Sound Scene Segmentation
by Dynamic Detection of Correlogram Comodulation
Eric D. Scheirer
Machine Listening Group, MIT Media Laboratory
E15-401D Cambridge, MA 02139-4307 USA
eds@media.mit.edu
Abstract: A new technique for sound-scene analysis is presented. This technique operates by discovering
common modulation behavior among groups of frequency subbands in the autocorrelogram domain. The
analysis is conducted by first analyzing the autocorrelogram to estimate the amplitude modulation and
period modulation of each channel of data at each time step, and then using dynamic clustering techniques
to group together channels with similar modulation behavior.
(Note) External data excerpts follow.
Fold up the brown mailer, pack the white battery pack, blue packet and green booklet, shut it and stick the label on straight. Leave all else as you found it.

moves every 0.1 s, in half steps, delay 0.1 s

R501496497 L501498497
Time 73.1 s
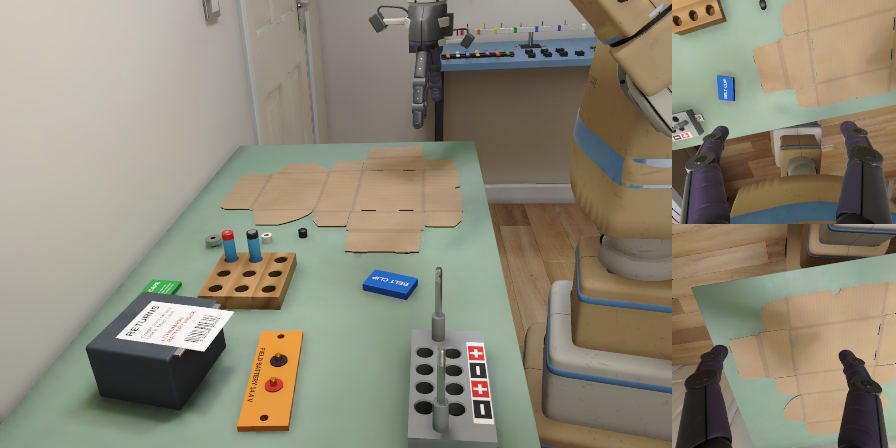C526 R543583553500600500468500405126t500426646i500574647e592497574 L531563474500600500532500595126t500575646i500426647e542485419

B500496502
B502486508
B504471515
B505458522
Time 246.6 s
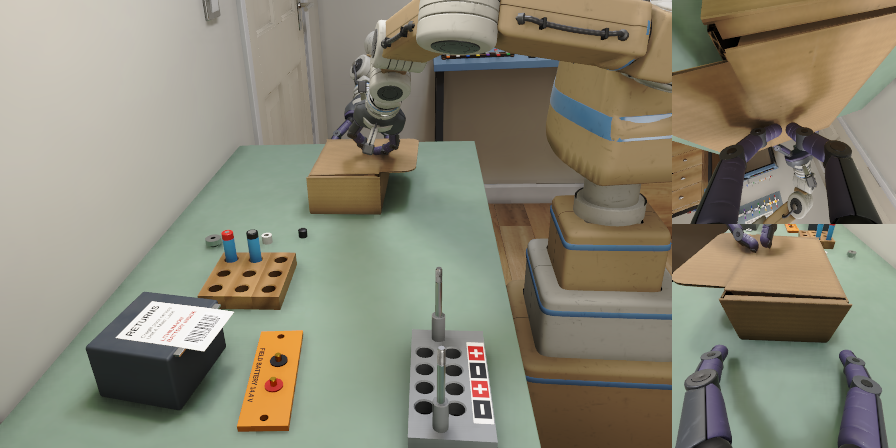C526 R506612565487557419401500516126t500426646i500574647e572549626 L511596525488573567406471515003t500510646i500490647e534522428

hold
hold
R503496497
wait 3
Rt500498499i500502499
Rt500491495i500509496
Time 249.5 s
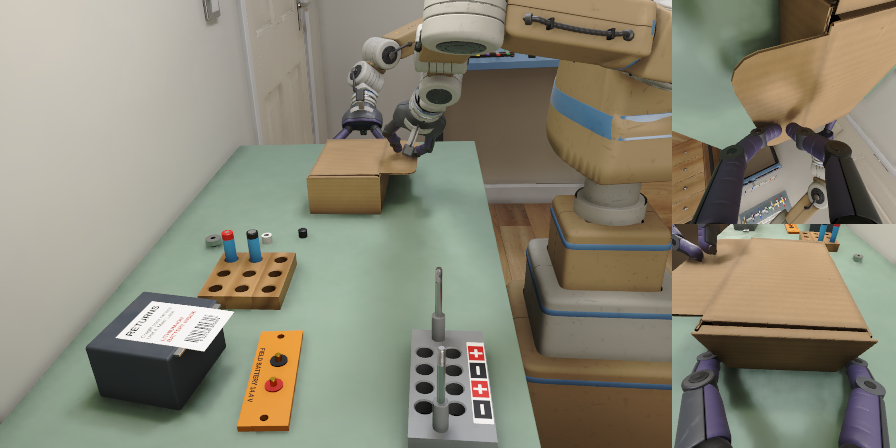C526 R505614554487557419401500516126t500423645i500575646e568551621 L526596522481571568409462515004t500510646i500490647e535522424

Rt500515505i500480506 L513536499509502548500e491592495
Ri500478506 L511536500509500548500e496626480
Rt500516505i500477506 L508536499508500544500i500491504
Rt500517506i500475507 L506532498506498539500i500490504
Implementation details of the analysis
technique are presented, and its performance is demonstrated on a test sound.
1. Introduction
The autocorrelogram and similar representations of subband periodicity are now established as the
preferred computational representation of early sound processing in the auditory system. This is primarily
due to the accuracy with which these models explain the available experimental data on pitch perception.
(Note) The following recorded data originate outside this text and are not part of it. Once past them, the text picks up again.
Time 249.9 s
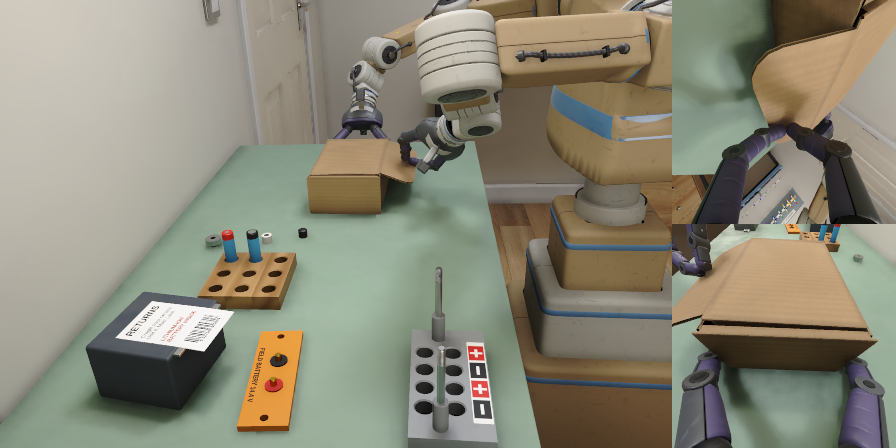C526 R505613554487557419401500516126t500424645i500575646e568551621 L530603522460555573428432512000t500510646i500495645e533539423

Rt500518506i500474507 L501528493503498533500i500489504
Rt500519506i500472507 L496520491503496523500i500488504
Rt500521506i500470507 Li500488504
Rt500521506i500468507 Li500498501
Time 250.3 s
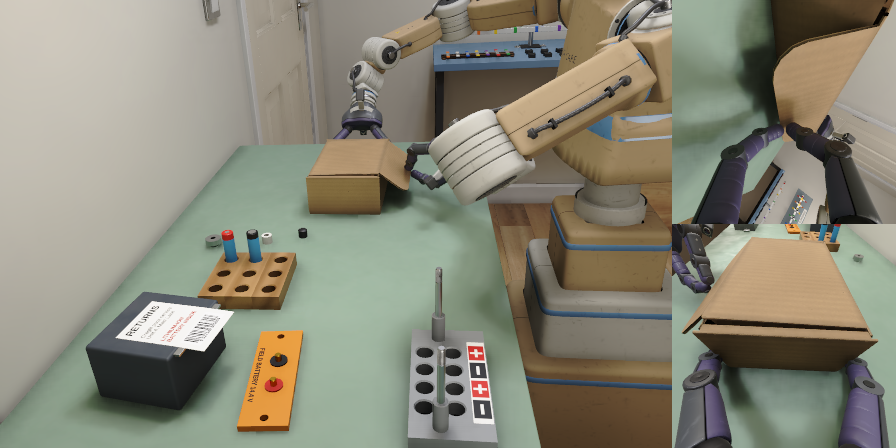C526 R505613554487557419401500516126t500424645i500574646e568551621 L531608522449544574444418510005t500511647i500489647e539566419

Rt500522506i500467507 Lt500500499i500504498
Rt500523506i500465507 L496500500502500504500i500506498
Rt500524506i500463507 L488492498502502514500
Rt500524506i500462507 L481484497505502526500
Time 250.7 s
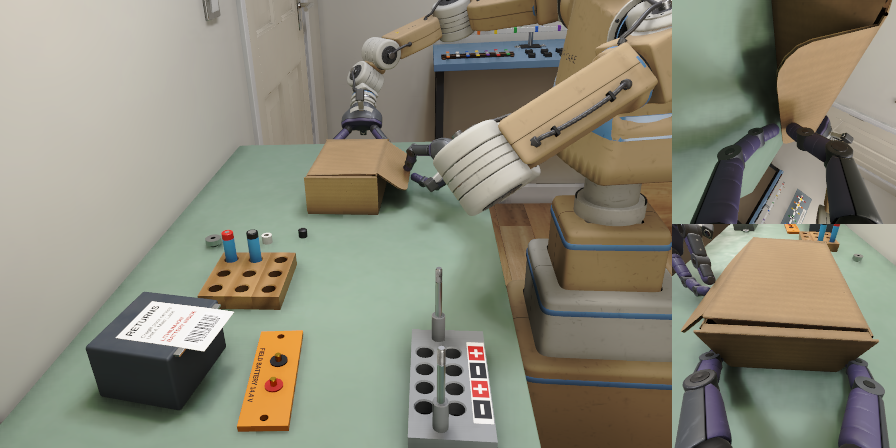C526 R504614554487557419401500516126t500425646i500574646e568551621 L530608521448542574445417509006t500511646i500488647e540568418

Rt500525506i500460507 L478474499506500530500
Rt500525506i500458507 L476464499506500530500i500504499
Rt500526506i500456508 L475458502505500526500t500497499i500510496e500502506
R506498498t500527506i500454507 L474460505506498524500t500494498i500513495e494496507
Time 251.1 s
Although there is still debate regarding the strengths and weaknesses of different periodicity
representations (Irino and Patterson 1996; Slaney 1997; de Cheveigné 1998; Kaernbach and Demany
1998), it is now relatively uncontested that some sort of temporal periodicity detection is applied to the
output of the cochlear filterbank in the human listening process.
A remarkable correspondence between visual motion in the autocorrelogram and the perception of auditory
scene analysis was reported some time ago (Duda, Lyon and Slaney 1990). However, as yet there has been
relatively little attempt to operationalize this discovery in a computational auditory-scene-analysis (CASA)
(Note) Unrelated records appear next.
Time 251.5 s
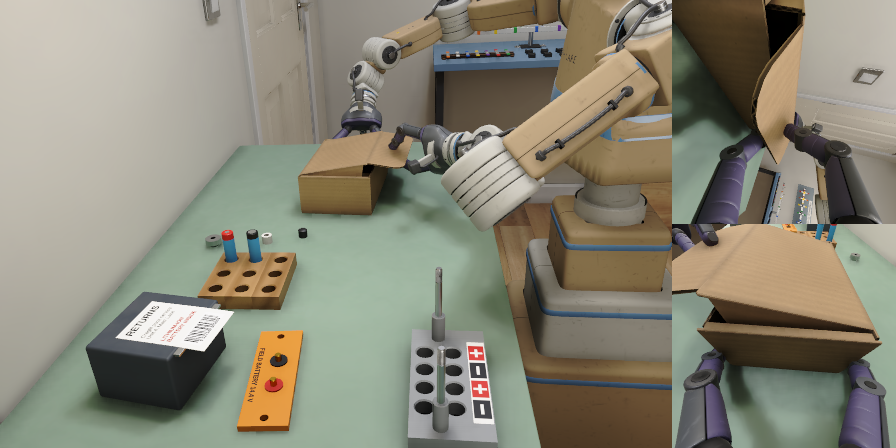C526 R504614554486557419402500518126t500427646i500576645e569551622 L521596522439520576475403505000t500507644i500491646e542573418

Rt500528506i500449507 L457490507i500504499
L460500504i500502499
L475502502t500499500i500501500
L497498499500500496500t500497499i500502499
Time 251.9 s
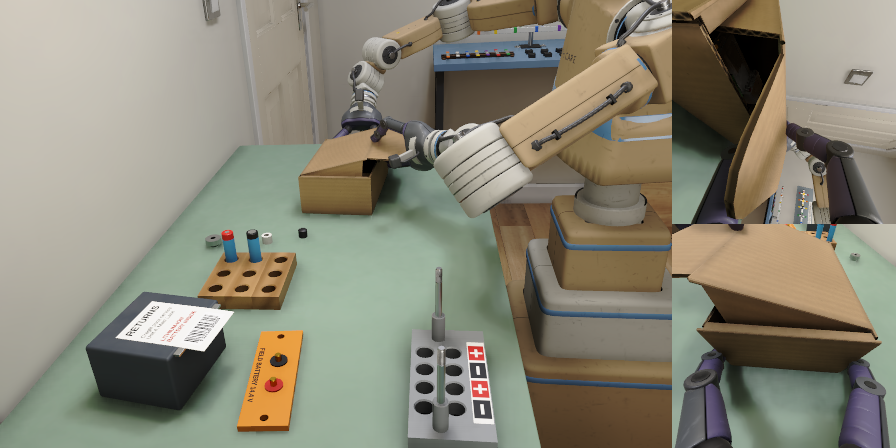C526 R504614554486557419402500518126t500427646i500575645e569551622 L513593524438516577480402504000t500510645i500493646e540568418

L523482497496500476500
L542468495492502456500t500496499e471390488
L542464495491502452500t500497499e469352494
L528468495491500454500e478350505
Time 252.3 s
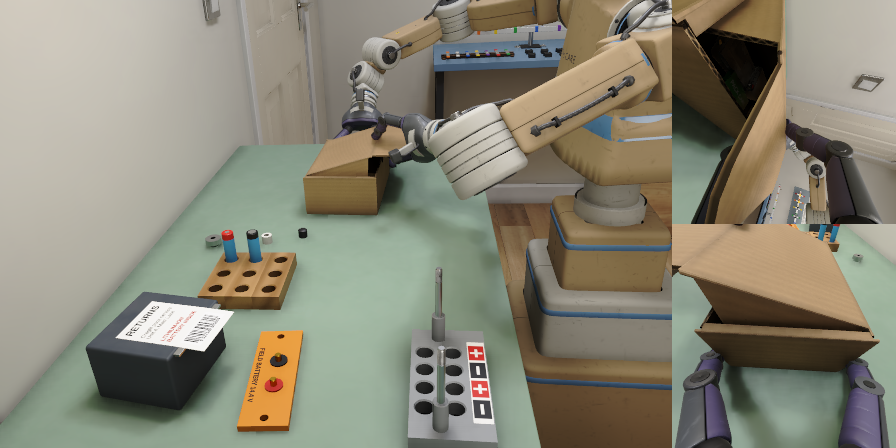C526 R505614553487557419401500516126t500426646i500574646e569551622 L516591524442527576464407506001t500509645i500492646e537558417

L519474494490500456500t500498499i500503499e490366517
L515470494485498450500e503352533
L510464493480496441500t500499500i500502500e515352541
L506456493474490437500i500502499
system. The present paper describes initial experiments in building a CASA system around the principle
of detecting subband comodulation in the autocorrelogram domain. The literature on correlogram-based
scene analysis is reviewed, and those few approaches to using the correlogram for purposes other than pitch
analysis highlighted. Then, the correlation-comodulation algorithm is described. Finally, results on test
signals are presented and the directions of future research discussed.
2. Background
Most of the early attempts to construct computational source-grouping systems were based on sinusoidal
analysis (Quatieri and McAulay 1998). Details on these sorts of systems are now widely available in the
literature (for example, Brown and Cooke 1994; Ellis 1994; Rosenthal and Okuno 1998) and will not be
discussed further.
The concept of subband periodicity detection was first suggested as a model for the pitch of a sound by
Licklider (1951). Licklider’s model was based on a network of delay lines and coincidence detectors
oriented in a two-dimensional representation. Since Licklider's formulation, this technique has been
rediscovered several times, first by van Noorden (1983), who cast it in terms of the calculation of
histograms of neural interspike intervals in the cochlear nerve. In the last decade, the model was
reintroduced by Slaney and Lyon (1990), Meddis and Hewitt (1991), and others; it has since come to be
called the autocorrelogram method of pitch analysis and is today the preferred model. The autocorrelogram
is the 3-D volumetric function mapping a cochlear channel, temporal time delay (or lag), and time to the
amount of periodic energy in that band at that lag and time.